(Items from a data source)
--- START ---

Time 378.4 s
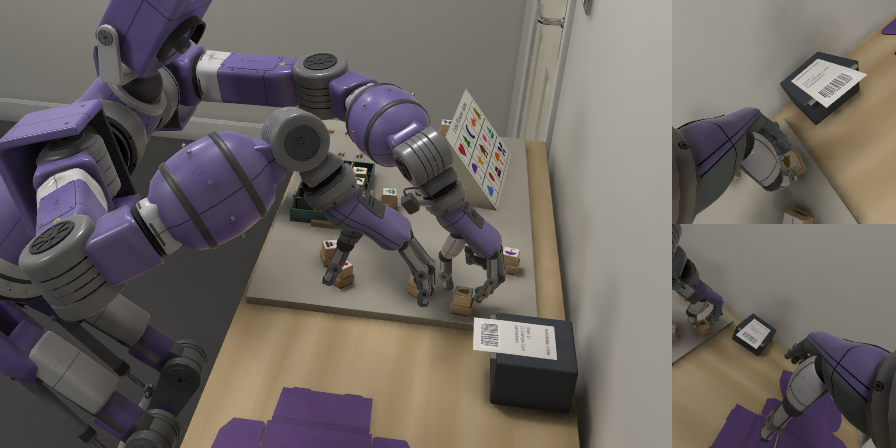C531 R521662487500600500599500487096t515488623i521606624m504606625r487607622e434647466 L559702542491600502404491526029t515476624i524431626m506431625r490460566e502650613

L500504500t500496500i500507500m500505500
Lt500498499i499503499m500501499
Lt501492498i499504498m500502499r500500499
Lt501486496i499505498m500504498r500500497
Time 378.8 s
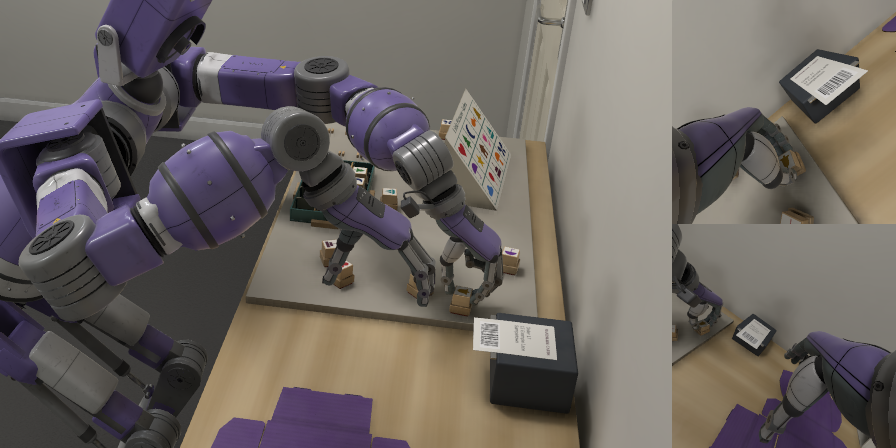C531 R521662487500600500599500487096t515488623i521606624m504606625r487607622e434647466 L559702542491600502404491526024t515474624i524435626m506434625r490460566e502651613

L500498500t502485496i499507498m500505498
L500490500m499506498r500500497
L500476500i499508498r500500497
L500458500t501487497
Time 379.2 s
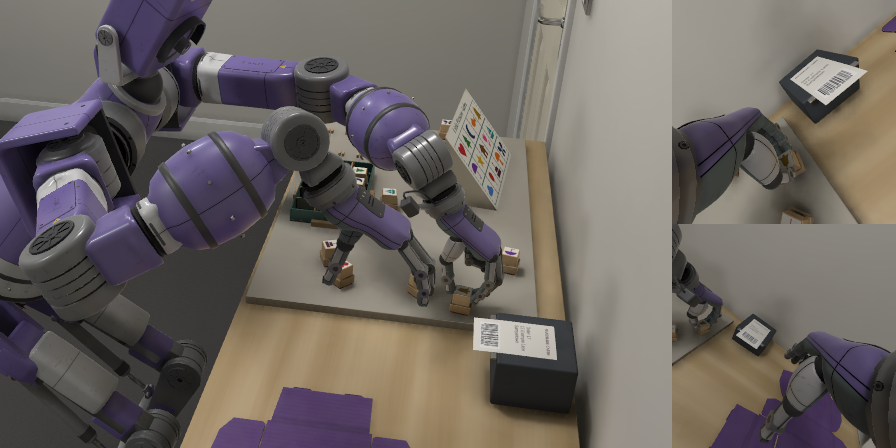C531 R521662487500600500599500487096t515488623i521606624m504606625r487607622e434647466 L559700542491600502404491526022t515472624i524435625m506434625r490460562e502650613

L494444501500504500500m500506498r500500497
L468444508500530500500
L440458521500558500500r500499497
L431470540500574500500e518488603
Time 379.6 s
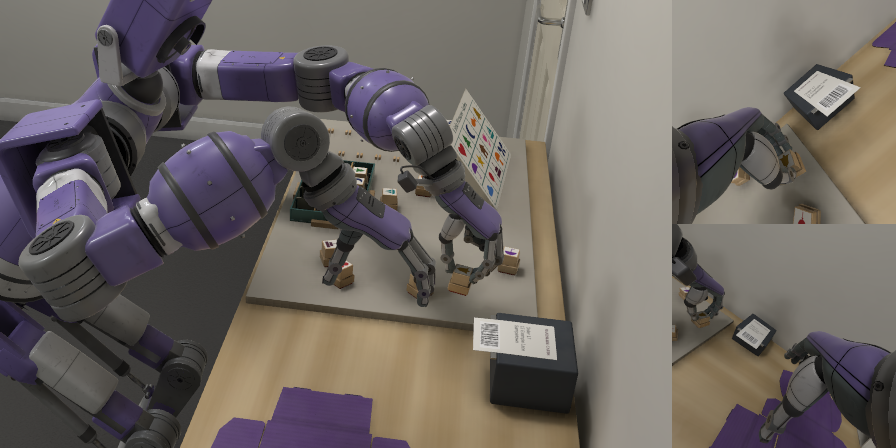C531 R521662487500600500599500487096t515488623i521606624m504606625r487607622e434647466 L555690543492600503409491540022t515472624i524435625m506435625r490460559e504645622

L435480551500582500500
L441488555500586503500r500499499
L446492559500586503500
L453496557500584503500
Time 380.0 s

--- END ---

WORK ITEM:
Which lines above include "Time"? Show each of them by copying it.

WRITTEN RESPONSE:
Time 378.4 s
Time 378.8 s
Time 379.2 s
Time 379.6 s
Time 380.0 s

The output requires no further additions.